電動カートで移動快適に きょうから実証実験 観光客向けに復興祈念公園内で活用

▲ 9月20日までレンタルする電動カート

 陸前高田市は21日から、高田松原津波復興祈念公園内を巡る観光客の移動支援策確立に向け、環境に優しい電動カート活用の実証実験に取り組む。園内に点在する東日本大震災遺構などを案内するパークガイド事業が始まった中、敷地は約130㌶と広大で、高齢者や障害者でも快適に見学できる移動サービスが求められている。国連のSDGs(持続可能な開発目標)実現を推進する取り組みでもあり、運行ルート検討やニーズ調査などを行い、来年度の本格運用を目指す。

 

来年度の運用目指す

 

 市は、観光振興や経済活性化、多様なコミュニティー形成を目的に、時速20㌔未満で公道を走れる電動車「グリーンスローモビリティ(グリスロ)」導入を目指しており、市道が通る公園内での電動カート活用もこの一環。
 実証実験用の車両は7人乗り(全長3・1㍍、幅1・3㍍、高さ1・8㍍)。9月20日(月・祝)まで1台をレンタルし、運転講習や公園内(現在は臨時閉園中)の試験運行などを行う。
 本格導入後の利用はパークガイド付きを想定し、10月以降はガイドの案内時間や運行ルートなどを協議していく。
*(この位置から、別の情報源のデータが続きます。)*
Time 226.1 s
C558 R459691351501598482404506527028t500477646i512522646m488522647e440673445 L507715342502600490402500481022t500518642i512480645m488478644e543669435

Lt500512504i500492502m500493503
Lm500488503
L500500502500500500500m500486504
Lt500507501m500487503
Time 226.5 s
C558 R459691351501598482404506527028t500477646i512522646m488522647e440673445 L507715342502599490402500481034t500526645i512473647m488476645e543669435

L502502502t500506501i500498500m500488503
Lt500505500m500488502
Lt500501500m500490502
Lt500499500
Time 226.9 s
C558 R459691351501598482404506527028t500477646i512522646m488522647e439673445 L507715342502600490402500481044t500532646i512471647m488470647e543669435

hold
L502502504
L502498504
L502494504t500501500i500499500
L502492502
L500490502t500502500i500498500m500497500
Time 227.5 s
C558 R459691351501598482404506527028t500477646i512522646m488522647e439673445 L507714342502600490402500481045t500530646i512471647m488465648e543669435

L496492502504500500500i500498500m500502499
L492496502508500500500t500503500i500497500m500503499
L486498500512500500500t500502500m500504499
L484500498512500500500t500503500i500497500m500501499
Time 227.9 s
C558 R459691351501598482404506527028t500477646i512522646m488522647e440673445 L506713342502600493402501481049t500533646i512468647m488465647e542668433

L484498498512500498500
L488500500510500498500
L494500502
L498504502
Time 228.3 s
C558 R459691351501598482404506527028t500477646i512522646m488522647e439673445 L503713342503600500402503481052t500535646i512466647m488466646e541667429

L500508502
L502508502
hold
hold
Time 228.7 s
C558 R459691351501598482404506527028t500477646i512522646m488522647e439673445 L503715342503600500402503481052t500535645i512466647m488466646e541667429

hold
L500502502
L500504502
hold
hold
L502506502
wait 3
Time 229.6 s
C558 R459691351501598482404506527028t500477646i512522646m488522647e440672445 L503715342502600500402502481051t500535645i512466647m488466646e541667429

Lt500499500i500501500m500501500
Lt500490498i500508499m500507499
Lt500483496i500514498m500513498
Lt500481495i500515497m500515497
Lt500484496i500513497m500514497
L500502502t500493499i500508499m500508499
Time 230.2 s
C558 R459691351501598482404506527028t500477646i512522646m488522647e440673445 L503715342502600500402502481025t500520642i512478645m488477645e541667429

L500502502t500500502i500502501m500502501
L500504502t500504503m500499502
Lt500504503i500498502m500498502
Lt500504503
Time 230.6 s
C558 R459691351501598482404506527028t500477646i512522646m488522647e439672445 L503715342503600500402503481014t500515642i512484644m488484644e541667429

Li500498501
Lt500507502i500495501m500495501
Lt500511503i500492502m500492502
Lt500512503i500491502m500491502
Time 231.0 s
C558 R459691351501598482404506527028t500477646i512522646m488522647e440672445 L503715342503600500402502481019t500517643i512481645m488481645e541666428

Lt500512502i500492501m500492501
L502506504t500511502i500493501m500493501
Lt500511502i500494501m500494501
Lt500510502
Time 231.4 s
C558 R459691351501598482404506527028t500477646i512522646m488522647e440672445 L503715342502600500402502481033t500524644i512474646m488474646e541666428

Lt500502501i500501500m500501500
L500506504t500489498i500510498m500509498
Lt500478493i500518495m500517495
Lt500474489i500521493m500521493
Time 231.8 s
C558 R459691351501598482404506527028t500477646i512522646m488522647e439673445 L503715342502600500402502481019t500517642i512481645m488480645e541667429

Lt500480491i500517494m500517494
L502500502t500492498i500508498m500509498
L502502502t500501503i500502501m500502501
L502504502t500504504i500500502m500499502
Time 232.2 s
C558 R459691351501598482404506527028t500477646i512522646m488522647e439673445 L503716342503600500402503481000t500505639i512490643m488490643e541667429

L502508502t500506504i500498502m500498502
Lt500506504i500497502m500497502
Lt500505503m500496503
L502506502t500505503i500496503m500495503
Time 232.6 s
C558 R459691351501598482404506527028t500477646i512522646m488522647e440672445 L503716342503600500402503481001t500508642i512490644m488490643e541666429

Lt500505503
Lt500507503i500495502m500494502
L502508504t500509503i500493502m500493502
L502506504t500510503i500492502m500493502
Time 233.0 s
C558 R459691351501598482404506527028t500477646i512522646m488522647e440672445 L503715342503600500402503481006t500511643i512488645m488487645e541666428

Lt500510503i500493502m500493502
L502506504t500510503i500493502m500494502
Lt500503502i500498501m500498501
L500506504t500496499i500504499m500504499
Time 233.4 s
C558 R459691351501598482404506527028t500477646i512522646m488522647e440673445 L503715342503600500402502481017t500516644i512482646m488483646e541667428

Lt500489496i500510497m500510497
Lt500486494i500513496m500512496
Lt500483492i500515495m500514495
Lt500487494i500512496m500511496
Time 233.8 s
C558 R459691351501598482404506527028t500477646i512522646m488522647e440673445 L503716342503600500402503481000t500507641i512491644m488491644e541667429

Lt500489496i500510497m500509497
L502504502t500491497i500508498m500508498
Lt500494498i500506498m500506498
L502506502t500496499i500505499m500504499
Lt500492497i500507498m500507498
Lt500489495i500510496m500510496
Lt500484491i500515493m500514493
実証実験の事業費は253万円で、県の補助金を活用する。
 祈念公園は、震災犠牲者の追悼、教訓の伝承、にぎわいの再生を目的に、国、県、市が一体となって整備している。一部の利用が始まった一昨年9月以降、県内外から観光客が訪れ、園内の道の駅「高田松原」は今年7月、来店者数が累計100万人に達した。
 震災遺構は▽奇跡の一本松▽陸前高田ユースホステル▽タピック45(旧道の駅高田松原)▽旧気仙中校舎▽下宿定住促進住宅──の五つ。西側の旧気仙中と東側の下宿定住促進住宅は約2㌔離れており、市は観光客に加え、高齢者や障害者にも優しい同市ならではの移動手段を検討してきた。
 そこで着目したのが環境負荷の少ない「グリスロ」。市は国から「SDGs未来都市」に選定されており、SDGs達成に通ずる各種取り組みを積極的に展開している。
 電動カートとは別に、中心市街地や市内の主要観光施設などを周遊するバス型車両導入に向けた実証実験も昨年度まで2年連続で実施。本年度車両を手配し、来年度から本格的に運行していく計画だ。
 市観光交流課の村上知幸課長は「本格導入に向けてクリアすべき課題はたくさんあるが、しっかり検討しよりよい移動サービスを確立したい。誰もが住みよい『ノーマライゼーションという言葉のいらないまち』、SDGs実現につながる取り組み。関係機関と連携しながら運用を目指す」と力を込める。